Home in on areas for information opportunities among intended audiences.
Our second research focus area involves identifying and validating the community's most significant information needs through a structured, evidence-based approach.
This focus area has helped us to feel confident in abandoning some initial ideas we had about our report and move forward confidently in a new direction. Through triangulation across multiple data sources, including surveys, interviews, and existing research findings, we ended up with high confidence levels in our findings.
Some sample research questions we’ve used for this research area are:
- Based on the challenges we've identified, what information might help community members navigate them more effectively?
- What does existing research tell us about information needs in similar communities?
- How prevalent is this information need across different segments of the community?
- To what extent are current information sources addressing this need adequately?
For our intended audience, this focus helped identify that legal information is a high priority for them. We also found that job opportunities and skills development information showed generational variation, with younger community members more focused on upskilling compared to older counterparts.
Our intended audience also demonstrated a need for information about educational opportunities for children but were largely satisfied with the information available to them.
Narrow in on information distribution methods, including restrictions.
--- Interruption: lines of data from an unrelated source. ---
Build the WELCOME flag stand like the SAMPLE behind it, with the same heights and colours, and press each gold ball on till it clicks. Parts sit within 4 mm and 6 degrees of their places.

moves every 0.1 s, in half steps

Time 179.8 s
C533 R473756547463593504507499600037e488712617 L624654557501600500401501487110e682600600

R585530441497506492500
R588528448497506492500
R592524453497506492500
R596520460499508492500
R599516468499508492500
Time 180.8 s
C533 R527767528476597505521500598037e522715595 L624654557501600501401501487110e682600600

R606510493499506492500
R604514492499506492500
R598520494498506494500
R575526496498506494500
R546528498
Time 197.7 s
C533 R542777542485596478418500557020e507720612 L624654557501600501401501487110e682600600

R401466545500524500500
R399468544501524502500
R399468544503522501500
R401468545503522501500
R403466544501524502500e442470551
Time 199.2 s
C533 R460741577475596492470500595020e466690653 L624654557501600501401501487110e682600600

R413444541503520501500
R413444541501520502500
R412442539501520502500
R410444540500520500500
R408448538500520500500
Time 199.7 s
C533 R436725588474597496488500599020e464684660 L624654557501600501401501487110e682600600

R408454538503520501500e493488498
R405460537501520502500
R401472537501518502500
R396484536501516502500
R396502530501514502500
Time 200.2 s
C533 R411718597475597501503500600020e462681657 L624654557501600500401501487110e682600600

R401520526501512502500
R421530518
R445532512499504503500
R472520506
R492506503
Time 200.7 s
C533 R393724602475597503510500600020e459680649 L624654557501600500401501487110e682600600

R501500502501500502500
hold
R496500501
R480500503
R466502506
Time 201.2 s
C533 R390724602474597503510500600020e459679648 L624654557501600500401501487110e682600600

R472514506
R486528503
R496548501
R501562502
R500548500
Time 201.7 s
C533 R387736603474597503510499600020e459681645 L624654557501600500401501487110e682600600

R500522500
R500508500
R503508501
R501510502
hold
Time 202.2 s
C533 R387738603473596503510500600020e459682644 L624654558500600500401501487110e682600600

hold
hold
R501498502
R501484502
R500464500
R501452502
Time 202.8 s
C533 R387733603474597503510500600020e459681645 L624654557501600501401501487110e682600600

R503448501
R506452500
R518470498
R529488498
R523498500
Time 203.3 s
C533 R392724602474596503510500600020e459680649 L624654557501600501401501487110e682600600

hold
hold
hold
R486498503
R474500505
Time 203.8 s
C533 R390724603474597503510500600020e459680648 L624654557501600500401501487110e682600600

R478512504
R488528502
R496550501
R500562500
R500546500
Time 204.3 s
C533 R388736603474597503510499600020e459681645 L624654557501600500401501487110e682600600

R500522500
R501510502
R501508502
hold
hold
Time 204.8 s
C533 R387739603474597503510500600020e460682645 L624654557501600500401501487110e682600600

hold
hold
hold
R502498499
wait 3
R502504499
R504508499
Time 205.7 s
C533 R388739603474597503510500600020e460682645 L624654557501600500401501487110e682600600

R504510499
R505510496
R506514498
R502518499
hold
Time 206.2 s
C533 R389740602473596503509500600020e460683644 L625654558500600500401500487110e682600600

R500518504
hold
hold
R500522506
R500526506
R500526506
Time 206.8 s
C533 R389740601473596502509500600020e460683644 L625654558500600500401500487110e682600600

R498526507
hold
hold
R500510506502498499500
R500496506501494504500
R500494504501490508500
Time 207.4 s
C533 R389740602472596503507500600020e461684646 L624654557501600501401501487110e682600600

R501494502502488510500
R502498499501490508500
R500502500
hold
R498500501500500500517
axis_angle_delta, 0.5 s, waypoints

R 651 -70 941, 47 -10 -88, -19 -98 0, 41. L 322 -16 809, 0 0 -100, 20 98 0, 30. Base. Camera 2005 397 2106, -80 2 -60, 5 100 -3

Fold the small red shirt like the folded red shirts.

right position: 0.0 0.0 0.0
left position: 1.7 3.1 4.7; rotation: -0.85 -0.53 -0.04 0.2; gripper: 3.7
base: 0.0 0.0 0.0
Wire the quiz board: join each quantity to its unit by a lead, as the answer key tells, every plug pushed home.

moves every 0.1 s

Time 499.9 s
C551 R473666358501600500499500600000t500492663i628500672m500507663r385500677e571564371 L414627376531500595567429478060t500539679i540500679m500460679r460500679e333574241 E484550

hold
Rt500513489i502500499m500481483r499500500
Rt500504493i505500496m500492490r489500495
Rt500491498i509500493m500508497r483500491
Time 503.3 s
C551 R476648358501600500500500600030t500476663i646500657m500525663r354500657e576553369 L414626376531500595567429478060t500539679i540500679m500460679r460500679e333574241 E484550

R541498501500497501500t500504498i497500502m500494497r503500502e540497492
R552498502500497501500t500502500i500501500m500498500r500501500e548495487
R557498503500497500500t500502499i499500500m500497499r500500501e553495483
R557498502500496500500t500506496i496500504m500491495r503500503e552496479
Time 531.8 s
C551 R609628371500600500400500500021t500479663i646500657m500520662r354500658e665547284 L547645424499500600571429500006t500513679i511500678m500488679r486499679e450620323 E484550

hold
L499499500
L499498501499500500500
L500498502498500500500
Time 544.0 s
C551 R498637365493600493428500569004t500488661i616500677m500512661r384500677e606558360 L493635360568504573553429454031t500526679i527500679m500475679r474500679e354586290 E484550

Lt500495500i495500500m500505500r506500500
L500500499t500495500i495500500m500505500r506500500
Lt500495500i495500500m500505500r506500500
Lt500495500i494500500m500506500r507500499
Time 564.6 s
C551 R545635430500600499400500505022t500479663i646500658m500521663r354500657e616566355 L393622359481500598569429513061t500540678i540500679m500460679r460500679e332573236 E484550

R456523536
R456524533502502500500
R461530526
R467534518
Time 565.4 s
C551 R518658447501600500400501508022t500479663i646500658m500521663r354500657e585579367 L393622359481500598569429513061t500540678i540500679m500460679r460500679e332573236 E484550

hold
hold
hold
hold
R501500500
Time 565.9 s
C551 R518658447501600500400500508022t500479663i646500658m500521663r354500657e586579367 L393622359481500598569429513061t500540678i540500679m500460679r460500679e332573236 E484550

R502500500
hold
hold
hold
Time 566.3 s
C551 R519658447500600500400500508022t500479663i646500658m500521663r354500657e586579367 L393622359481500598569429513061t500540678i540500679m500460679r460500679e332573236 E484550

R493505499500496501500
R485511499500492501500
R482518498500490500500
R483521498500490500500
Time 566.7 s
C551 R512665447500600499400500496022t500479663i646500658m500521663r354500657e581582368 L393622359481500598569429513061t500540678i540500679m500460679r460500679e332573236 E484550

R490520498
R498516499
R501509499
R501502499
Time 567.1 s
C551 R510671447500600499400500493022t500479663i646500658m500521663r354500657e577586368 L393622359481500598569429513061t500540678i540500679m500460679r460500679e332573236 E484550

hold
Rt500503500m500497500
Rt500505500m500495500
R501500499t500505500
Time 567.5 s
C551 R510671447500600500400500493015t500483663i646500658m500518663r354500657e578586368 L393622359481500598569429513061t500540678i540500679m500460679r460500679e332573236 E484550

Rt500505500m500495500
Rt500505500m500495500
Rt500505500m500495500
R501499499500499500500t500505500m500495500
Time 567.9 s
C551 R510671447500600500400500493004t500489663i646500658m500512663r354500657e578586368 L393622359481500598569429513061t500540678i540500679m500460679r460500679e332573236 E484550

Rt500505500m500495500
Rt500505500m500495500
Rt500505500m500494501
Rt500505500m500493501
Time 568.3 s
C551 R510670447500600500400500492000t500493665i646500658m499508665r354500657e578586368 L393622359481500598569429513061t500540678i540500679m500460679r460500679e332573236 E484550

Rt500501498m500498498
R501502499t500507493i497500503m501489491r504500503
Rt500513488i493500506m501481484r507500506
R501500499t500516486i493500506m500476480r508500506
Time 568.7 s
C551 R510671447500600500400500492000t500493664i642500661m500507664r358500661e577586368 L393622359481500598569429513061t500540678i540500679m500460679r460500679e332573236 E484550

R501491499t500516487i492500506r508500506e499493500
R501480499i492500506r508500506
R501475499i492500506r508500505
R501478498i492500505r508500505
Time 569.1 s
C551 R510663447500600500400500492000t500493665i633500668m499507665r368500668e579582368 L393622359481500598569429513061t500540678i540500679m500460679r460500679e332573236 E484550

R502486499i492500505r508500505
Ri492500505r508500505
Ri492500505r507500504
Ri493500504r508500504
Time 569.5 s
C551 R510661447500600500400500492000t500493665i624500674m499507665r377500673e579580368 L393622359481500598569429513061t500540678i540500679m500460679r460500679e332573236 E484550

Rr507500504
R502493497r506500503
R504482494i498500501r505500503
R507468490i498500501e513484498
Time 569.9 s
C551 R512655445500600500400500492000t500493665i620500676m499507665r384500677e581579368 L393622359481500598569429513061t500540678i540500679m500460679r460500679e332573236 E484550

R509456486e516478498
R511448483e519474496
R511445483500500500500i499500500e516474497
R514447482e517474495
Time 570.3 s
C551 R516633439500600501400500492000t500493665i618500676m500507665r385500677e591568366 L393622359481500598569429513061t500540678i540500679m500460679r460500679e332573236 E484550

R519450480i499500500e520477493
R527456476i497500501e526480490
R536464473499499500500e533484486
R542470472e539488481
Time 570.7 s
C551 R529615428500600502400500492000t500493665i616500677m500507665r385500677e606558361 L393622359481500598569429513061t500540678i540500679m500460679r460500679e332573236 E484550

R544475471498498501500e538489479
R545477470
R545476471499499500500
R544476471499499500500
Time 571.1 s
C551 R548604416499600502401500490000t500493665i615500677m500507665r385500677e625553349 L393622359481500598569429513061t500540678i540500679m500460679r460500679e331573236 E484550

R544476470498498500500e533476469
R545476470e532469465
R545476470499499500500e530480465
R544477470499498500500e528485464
Our third research focus area investigates the channels, patterns, and obstacles that shape information movement within the community. It can’t be overstated that different information travels differently, so we need to think about dissemination methods at the same time as content.
In this stage, our confidence levels for these findings have varied based on data sources, with channel preferences carrying high confidence due to robust survey data, while deeper behavioral patterns carried moderate confidence due to the challenges of direct observation.
Some sample research questions we’ve used for this research area are:
- Which communication channels do different segments of the community prefer for specific types of information?
- What factors prevent community members from accessing or trusting available information?
- How do information-sharing behaviors differ across demographic or psychographic segments?
- What role do trusted intermediaries play in information validation and distribution?
For our intended audience, investigating these questions revealed significant generational differences, with older community members relying more heavily on family networks while younger workers favored digital platforms.
We found that information barriers remained consistent across different types of information, with time constraints, reliability concerns, and comprehension difficulties emerging as primary obstacles for how information reached our intended audience.
Social isolation significantly impacted our intended audience’s information access, with many individuals confined to narrow information networks that reinforced their existing perspectives.
Apply findings to inform direction of further research and dissemination.
Once you’ve finished aggregating and analyzing your findings from your audience research, the next step is to apply them. Perhaps you uncovered new information needs during your research, which guides your newsroom to pivot from planned coverage and use resources instead on a new topic area to meet this need.
Or you may have discovered that your audience prefers a particular information channel, such as YouTube, and your team decides to expand to video coverage rather than web and text-based social media presence.
Conducting audience research continuously, or again in the future, will guide your understanding of how to serve your audience, especially as their context and needs are likely to change over time, including as a result of your work.
Future audience research phases can be even more fruitful if building on existing research, prior coverage, and habituated audiences.